Miles Dewey Davis III (May 26, 1926 – Sept. 28, 1991)
also was a lot like The Honey Badger, of current viral video fame. “The Crazy Nastyass Honey Badger (original narration by Randall)" features National Geographic footage on these tough little buggers. A Honey Badger, it seems, has few natural predators due to its thick skin and ferocious defensive abilities. "Honey Badger don't care." And Miles Davis really didn't care, either,
unless it came to the horn, the chart, the band and the sound.

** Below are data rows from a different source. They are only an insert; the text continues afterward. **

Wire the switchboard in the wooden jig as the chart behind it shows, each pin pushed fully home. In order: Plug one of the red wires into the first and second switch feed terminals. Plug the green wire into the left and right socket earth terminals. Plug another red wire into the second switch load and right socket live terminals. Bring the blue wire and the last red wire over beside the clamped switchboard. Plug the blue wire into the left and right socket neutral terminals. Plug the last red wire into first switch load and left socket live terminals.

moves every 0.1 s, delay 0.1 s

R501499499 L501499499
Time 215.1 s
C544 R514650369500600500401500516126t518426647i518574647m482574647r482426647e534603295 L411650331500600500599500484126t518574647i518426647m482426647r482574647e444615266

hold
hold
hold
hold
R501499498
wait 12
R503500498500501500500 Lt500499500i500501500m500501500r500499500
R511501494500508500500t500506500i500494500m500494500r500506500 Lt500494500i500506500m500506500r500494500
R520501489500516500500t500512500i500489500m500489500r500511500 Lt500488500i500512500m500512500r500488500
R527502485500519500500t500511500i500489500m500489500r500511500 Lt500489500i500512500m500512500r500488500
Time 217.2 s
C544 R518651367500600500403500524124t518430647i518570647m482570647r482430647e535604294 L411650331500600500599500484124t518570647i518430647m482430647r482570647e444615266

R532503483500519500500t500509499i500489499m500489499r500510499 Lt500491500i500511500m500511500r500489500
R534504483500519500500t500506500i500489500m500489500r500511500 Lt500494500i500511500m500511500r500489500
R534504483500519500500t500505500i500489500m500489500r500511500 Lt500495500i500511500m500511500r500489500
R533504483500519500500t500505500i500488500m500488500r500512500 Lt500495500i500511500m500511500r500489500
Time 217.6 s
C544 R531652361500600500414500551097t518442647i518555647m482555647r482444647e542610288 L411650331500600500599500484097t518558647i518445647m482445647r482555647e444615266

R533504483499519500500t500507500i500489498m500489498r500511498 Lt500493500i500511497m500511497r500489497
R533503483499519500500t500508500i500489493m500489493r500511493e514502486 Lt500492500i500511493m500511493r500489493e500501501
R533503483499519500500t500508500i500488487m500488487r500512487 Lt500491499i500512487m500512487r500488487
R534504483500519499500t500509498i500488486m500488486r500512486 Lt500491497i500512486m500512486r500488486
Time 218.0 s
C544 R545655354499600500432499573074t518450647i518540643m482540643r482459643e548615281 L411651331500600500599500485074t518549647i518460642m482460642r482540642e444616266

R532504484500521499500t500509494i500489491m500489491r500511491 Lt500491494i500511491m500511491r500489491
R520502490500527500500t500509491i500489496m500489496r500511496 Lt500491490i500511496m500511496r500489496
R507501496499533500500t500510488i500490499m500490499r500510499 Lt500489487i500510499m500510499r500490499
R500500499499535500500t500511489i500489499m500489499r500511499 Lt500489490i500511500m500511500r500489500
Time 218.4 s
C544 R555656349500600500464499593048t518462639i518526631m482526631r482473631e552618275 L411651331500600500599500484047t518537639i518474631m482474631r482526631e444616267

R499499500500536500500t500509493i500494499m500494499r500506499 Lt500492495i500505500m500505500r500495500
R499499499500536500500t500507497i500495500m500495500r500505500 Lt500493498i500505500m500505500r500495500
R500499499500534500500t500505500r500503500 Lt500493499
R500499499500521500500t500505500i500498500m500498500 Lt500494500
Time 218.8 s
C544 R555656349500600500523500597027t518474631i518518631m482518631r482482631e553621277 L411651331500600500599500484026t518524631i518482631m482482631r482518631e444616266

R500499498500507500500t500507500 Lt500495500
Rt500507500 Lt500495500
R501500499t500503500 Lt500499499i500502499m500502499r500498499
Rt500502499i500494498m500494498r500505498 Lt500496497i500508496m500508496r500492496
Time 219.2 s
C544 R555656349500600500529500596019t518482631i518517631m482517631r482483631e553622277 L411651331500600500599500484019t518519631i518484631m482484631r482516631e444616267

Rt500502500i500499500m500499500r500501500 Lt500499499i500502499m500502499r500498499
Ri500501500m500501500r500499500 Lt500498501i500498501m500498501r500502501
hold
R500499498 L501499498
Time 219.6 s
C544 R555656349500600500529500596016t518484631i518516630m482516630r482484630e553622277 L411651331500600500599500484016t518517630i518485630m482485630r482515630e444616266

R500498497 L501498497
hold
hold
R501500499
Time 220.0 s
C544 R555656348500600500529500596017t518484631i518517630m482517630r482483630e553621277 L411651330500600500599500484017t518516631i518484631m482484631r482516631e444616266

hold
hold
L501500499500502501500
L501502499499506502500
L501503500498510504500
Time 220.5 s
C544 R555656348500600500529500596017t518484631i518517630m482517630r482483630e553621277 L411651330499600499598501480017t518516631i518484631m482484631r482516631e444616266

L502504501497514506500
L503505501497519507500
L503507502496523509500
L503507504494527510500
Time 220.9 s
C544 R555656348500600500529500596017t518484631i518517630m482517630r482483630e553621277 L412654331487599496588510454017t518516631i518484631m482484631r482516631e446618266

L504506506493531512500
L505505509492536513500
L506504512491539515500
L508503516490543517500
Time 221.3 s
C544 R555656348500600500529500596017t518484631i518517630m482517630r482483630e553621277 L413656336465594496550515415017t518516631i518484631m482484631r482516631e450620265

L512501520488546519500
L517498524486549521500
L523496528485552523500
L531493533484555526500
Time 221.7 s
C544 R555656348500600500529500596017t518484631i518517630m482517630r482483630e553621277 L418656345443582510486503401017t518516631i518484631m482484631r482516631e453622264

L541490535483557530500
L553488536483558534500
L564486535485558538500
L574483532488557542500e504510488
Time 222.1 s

By all accounts, Miles Davis was not a nice person. He'd play with his back to the audience. He was a badass, a womanizer, a drug addict and dictator. But he was a brilliant composer, player, arranger. He was a boxer, and a painter -- and played like both, with jabs, bursts and splashes of tone.
He was very prolific. I own more records, tapes and CDs of Miles Davis than any other musician. In the hundreds. Each hold surprises every time I hear them.
Check out this discography (pull up a chair):
http://www.milesdavis.com/us/discography
and
http://www.jazzdisco.org/miles-davis/discography/
From his own bio:
"For nearly six decades, Miles Davis has embodied all that is
cool
– in his music (and most especially jazz), in his art, fashion,
romance, and in his international, if not intergalactic, presence that
looms strong as ever today. 2006 – The year in which Miles Davis was
inducted into the Rock And Roll Hall Of Fame on March 13th – is a
landmark year, commemorating the 80th anniversary of his birth on May
26, 1926, and the 15th anniversary of his death on September 28, 1991.
In between those two markers is more than a half-century of brilliance –
often exasperating, brutally honest with himself and to others,
uncompromising in a way that transcended mere intuition.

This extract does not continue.